Çok öskedim seni. Öskedim, bizim doğu dialektinde özledim
demektir. Neyini, nereni, hangi halini desem ki?
Sesini öskedim örneğin. Yüzünü, şeytan çocuk gülüşünü,
öfkeni, yeryüzünü ve kaskatı canımı ısıtan varlığını.
Şükür varsın. Oturup “nasılsın” diye açabilir insan.

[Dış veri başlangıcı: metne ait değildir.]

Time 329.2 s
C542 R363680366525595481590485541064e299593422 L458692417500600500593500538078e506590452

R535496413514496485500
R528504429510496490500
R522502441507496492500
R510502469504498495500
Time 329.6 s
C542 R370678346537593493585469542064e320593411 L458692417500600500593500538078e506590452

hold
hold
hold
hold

Sevinebilir, övünebilir, ağlayabilir insan. Ne tuzsuz
şeydi şu dünya be. Geldin, buldun, şenlendirdin, insan
ettin beni. Yemeyip-içmeyip, yatmayıp-uyumayıp, seni
anlatmalı bu yürek. Senden bir ricada bulunucam ama
en iyisi şimdilik susmak. Mâdem sen sözünde durmadın
ben de sürpriz yapıcam! Şaşırtıcam seni! Hem
böylesi şeyler gevezeliğe gelmez, tadı kaçar sonra...
Gene de ödeyemem. Böylesi daha güzel. Sana mahkûm
kalmak güzel. Gözlerinden öperim. N’olur yaz.

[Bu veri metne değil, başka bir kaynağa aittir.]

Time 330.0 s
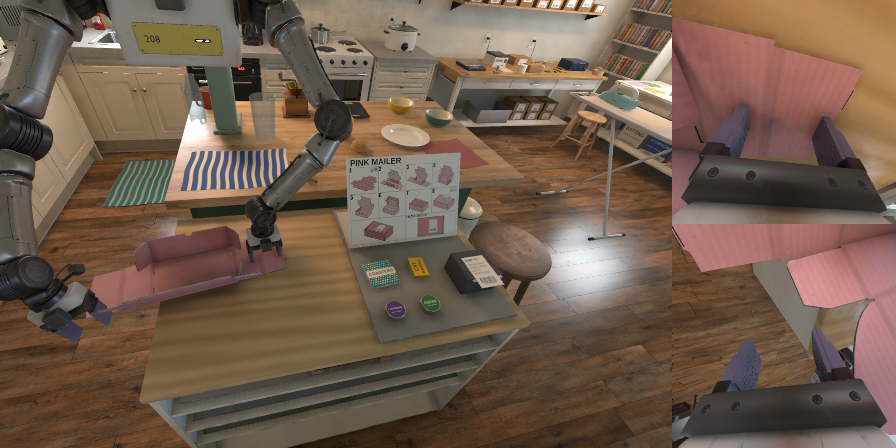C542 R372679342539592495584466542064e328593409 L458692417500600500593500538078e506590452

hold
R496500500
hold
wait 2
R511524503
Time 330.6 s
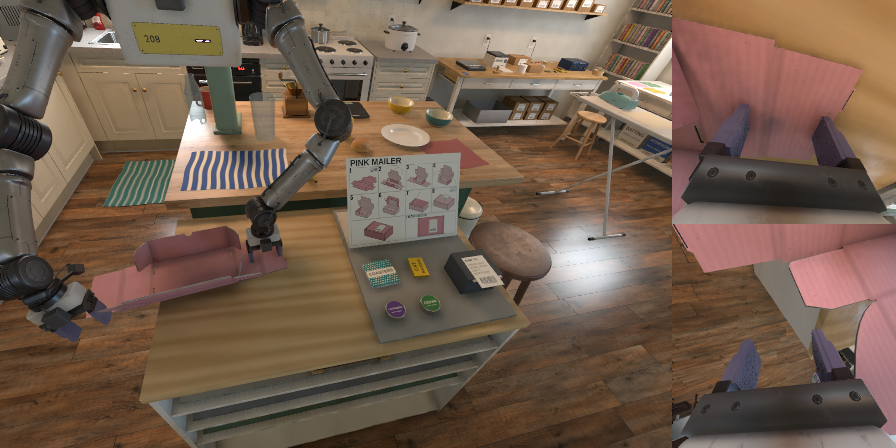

Sensiz ne olur, ne olabilir, onu unutmamalıyım oysa. Her adımdan, her düşünden, her düşten önce seni karşıma alır, bakar, sorarım, bunu bilir miydin? Başkaca dövüşemem ki. Yenilmemenin tılsımı...

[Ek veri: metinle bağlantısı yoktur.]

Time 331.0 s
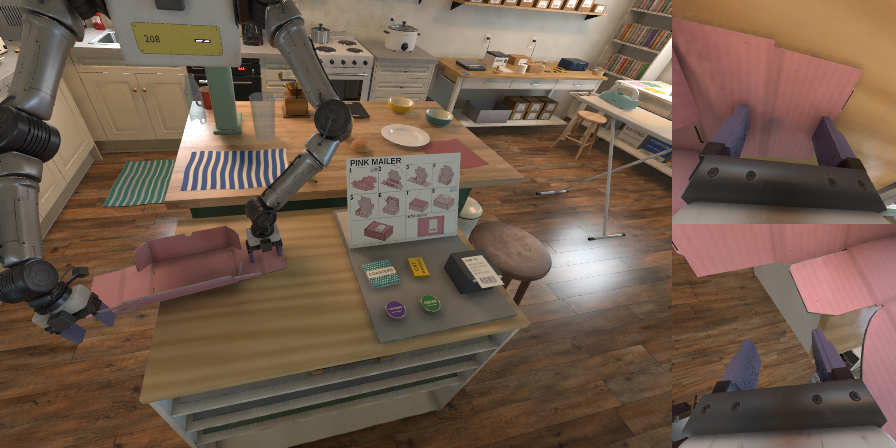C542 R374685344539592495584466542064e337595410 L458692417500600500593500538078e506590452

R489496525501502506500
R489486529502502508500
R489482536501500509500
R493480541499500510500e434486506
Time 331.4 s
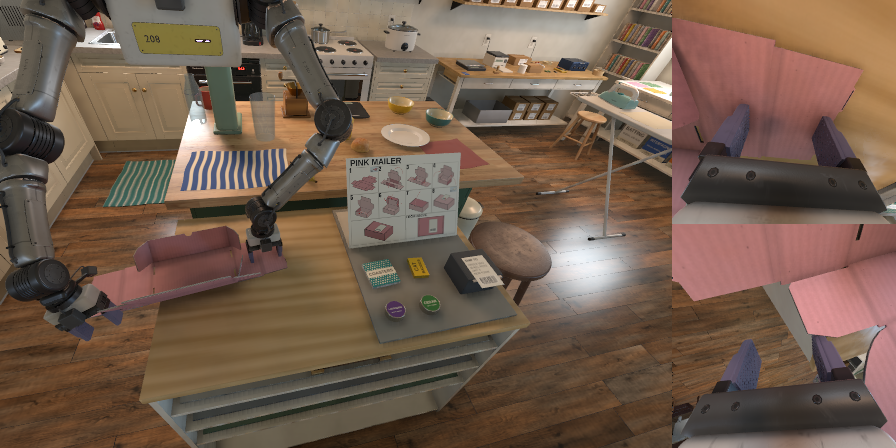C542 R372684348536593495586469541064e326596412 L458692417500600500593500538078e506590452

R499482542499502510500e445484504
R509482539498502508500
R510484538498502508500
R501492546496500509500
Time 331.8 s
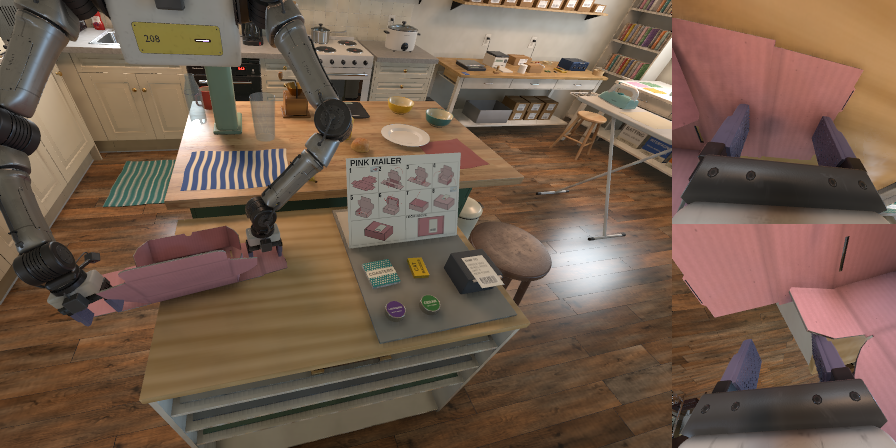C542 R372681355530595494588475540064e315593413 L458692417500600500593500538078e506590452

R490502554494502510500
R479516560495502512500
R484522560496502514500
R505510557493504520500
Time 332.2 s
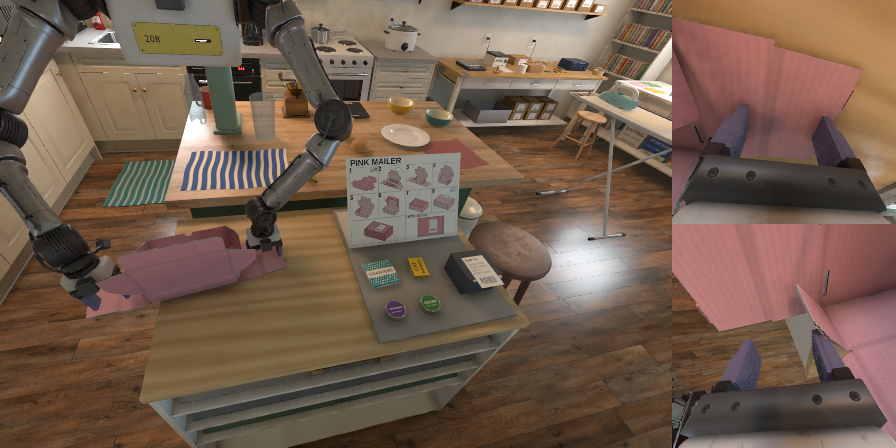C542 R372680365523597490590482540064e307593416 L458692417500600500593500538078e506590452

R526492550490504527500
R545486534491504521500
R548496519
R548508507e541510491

Çoğu zaman saçmalarım oysa. Saçmalamak bir zorunluluk. Sevmem o kusursuz, o evliya görünüşlü kişileri. İçlerinde cehennemi uçurumlar olduğuna kalıbımı basarım. Sahtedirler mutlak. Aksi halde bir damarları, erkeklik ya da dişilik bezleri körelmiş, işlemez.
Gene uykusuz, mutsuz, tedirginim. Sana yazmak, yazmak, yazmak istiyorum... Seni bütün şafaklarda, evrenlerin o ıssız ihanet saatinde öperim. Ve sen geçersin içimden. Bitmek bilmezsin.